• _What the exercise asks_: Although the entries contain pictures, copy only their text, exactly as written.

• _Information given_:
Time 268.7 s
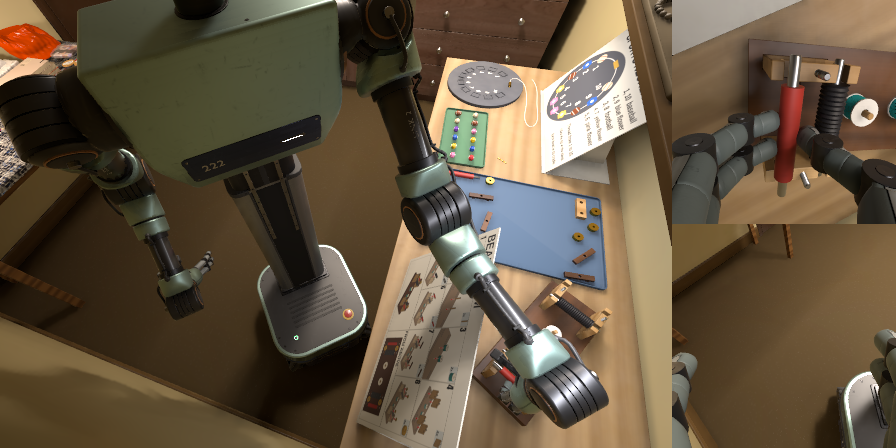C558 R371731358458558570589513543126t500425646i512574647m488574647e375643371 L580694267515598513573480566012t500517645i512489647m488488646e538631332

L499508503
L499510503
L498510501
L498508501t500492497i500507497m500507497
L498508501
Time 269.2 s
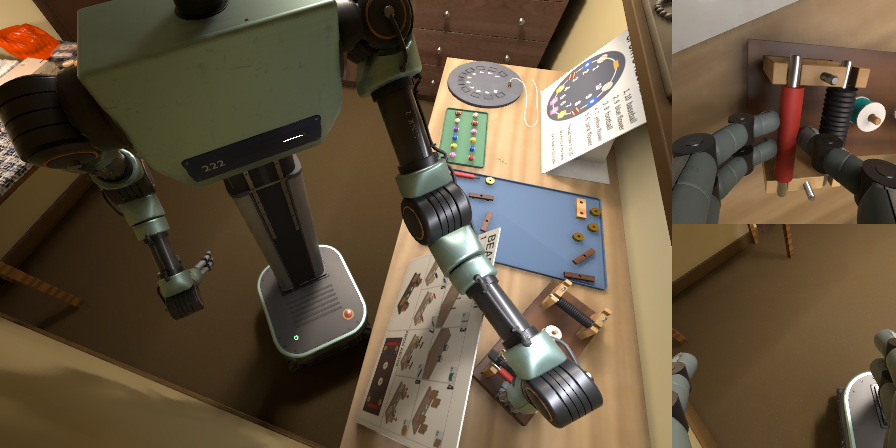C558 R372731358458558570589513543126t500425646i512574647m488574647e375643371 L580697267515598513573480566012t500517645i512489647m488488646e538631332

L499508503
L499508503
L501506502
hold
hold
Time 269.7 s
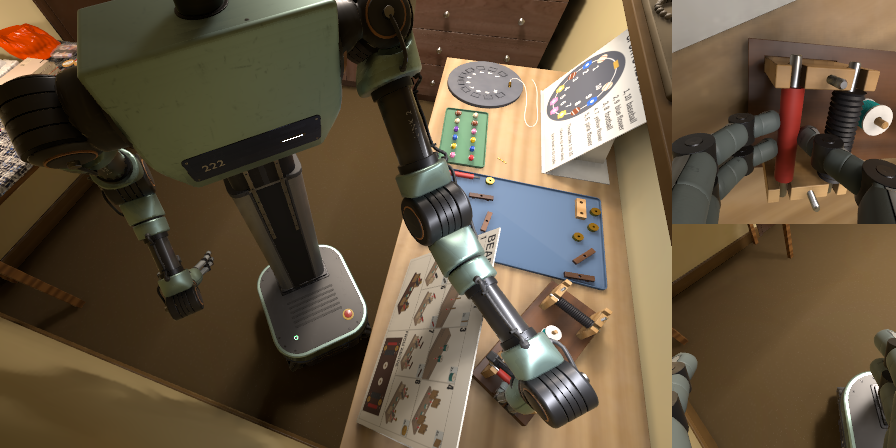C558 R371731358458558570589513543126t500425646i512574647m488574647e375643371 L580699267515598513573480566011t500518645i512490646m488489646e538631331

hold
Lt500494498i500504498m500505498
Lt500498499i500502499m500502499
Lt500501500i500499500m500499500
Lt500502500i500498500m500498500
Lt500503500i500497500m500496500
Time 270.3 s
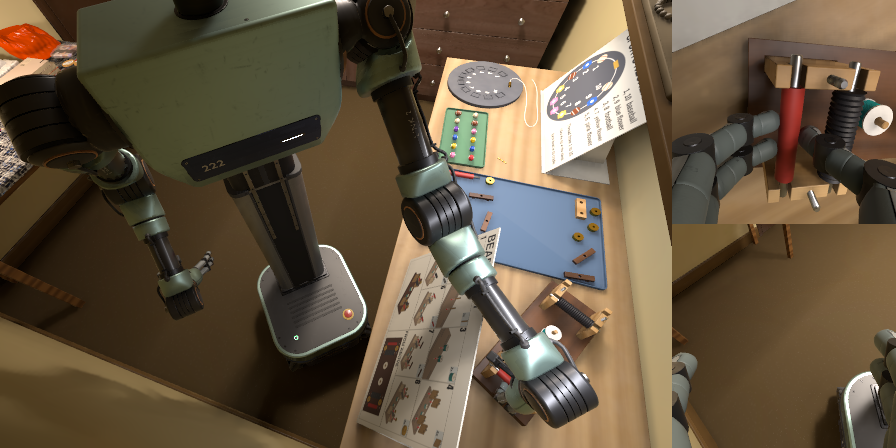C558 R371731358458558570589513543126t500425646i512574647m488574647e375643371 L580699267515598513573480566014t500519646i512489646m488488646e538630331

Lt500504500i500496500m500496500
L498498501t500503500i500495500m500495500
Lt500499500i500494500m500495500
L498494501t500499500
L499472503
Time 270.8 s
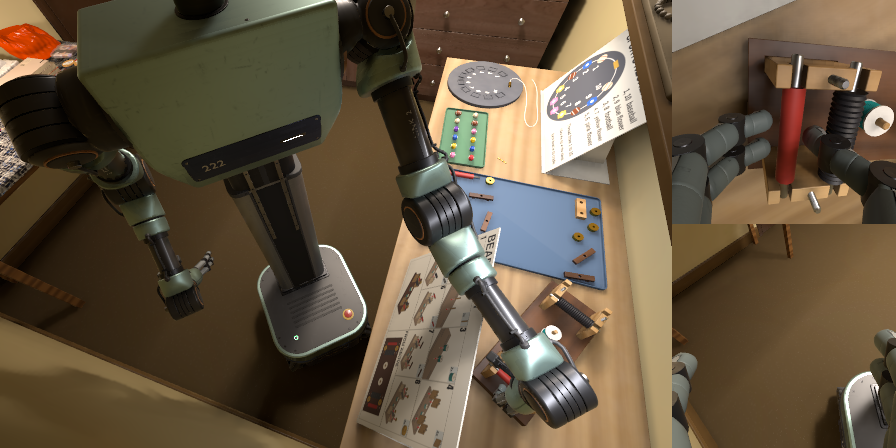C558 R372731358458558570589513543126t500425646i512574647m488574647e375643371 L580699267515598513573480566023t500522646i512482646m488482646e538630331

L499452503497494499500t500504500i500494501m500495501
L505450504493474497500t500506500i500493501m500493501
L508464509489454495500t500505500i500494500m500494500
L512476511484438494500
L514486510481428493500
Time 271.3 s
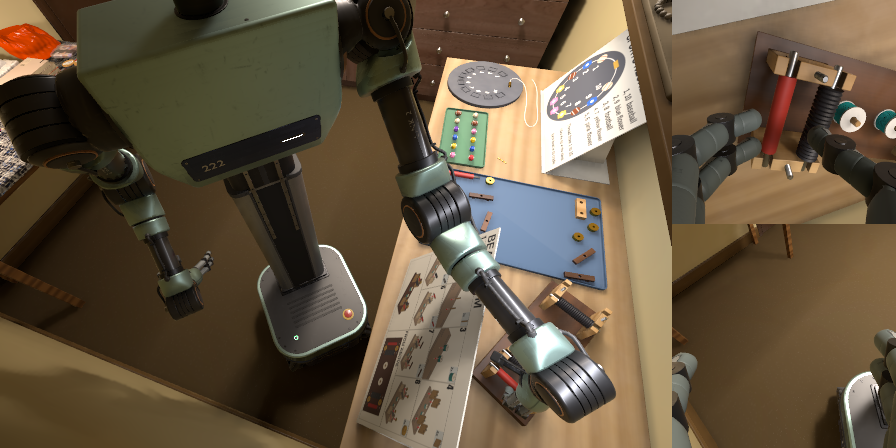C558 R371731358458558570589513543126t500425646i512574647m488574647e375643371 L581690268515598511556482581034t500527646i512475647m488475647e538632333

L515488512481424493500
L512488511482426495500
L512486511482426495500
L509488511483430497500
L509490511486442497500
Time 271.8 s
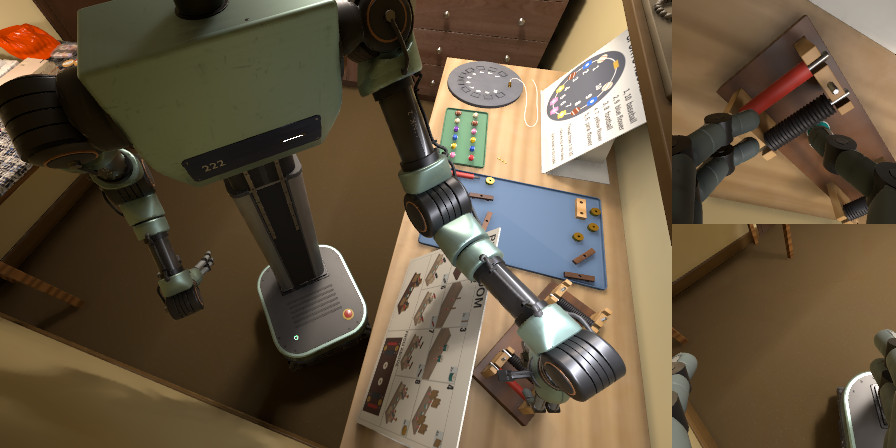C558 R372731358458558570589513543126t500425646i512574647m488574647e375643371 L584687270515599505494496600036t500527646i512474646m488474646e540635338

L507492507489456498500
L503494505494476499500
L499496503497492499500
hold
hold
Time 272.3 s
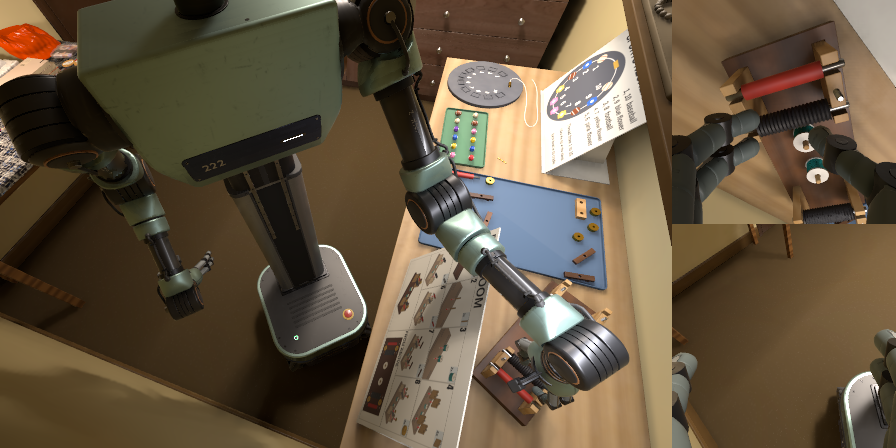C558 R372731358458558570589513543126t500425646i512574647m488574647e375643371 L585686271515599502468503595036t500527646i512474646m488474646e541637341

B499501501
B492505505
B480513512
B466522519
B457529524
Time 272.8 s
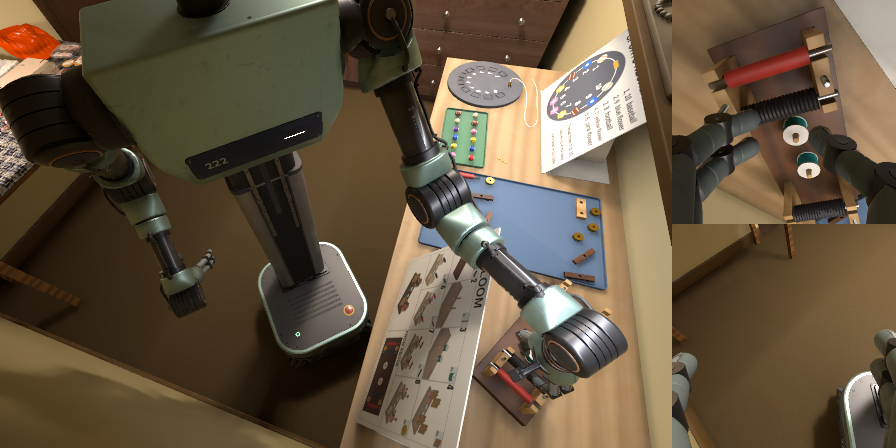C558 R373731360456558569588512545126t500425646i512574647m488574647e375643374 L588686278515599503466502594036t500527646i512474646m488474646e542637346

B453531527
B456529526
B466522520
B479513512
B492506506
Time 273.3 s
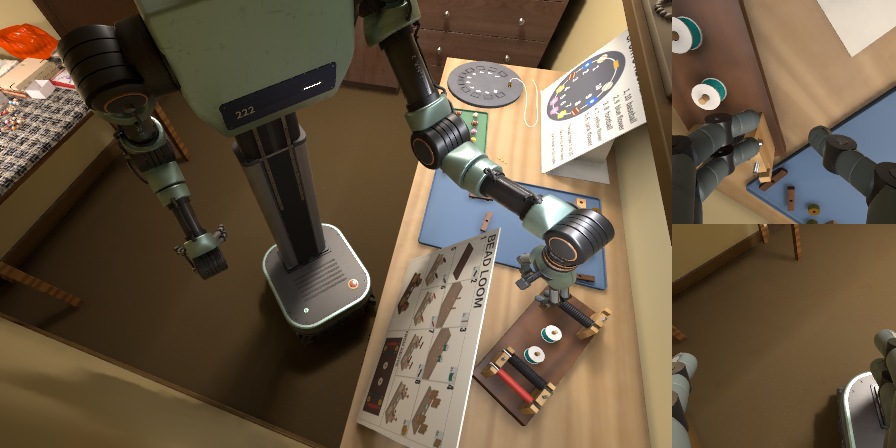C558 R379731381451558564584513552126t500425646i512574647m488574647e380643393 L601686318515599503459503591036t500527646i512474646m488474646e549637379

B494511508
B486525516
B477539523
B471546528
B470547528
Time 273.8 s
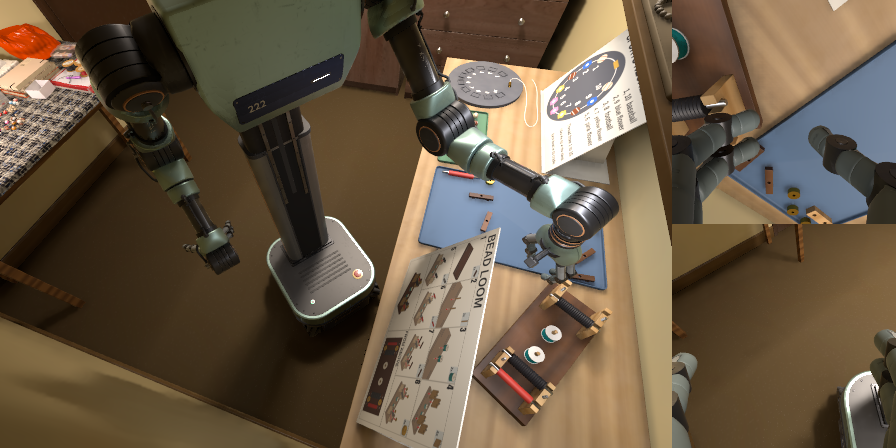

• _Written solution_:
Time 268.7 s
C558 R371731358458558570589513543126t500425646i512574647m488574647e375643371 L580694267515598513573480566012t500517645i512489647m488488646e538631332

L499508503
L499510503
L498510501
L498508501t500492497i500507497m500507497
L498508501
Time 269.2 s
C558 R372731358458558570589513543126t500425646i512574647m488574647e375643371 L580697267515598513573480566012t500517645i512489647m488488646e538631332

L499508503
L499508503
L501506502
hold
hold
Time 269.7 s
C558 R371731358458558570589513543126t500425646i512574647m488574647e375643371 L580699267515598513573480566011t500518645i512490646m488489646e538631331

hold
Lt500494498i500504498m500505498
Lt500498499i500502499m500502499
Lt500501500i500499500m500499500
Lt500502500i500498500m500498500
Lt500503500i500497500m500496500
Time 270.3 s
C558 R371731358458558570589513543126t500425646i512574647m488574647e375643371 L580699267515598513573480566014t500519646i512489646m488488646e538630331

Lt500504500i500496500m500496500
L498498501t500503500i500495500m500495500
Lt500499500i500494500m500495500
L498494501t500499500
L499472503
Time 270.8 s
C558 R372731358458558570589513543126t500425646i512574647m488574647e375643371 L580699267515598513573480566023t500522646i512482646m488482646e538630331

L499452503497494499500t500504500i500494501m500495501
L505450504493474497500t500506500i500493501m500493501
L508464509489454495500t500505500i500494500m500494500
L512476511484438494500
L514486510481428493500
Time 271.3 s
C558 R371731358458558570589513543126t500425646i512574647m488574647e375643371 L581690268515598511556482581034t500527646i512475647m488475647e538632333

L515488512481424493500
L512488511482426495500
L512486511482426495500
L509488511483430497500
L509490511486442497500
Time 271.8 s
C558 R372731358458558570589513543126t500425646i512574647m488574647e375643371 L584687270515599505494496600036t500527646i512474646m488474646e540635338

L507492507489456498500
L503494505494476499500
L499496503497492499500
hold
hold
Time 272.3 s
C558 R372731358458558570589513543126t500425646i512574647m488574647e375643371 L585686271515599502468503595036t500527646i512474646m488474646e541637341

B499501501
B492505505
B480513512
B466522519
B457529524
Time 272.8 s
C558 R373731360456558569588512545126t500425646i512574647m488574647e375643374 L588686278515599503466502594036t500527646i512474646m488474646e542637346

B453531527
B456529526
B466522520
B479513512
B492506506
Time 273.3 s
C558 R379731381451558564584513552126t500425646i512574647m488574647e380643393 L601686318515599503459503591036t500527646i512474646m488474646e549637379

B494511508
B486525516
B477539523
B471546528
B470547528
Time 273.8 s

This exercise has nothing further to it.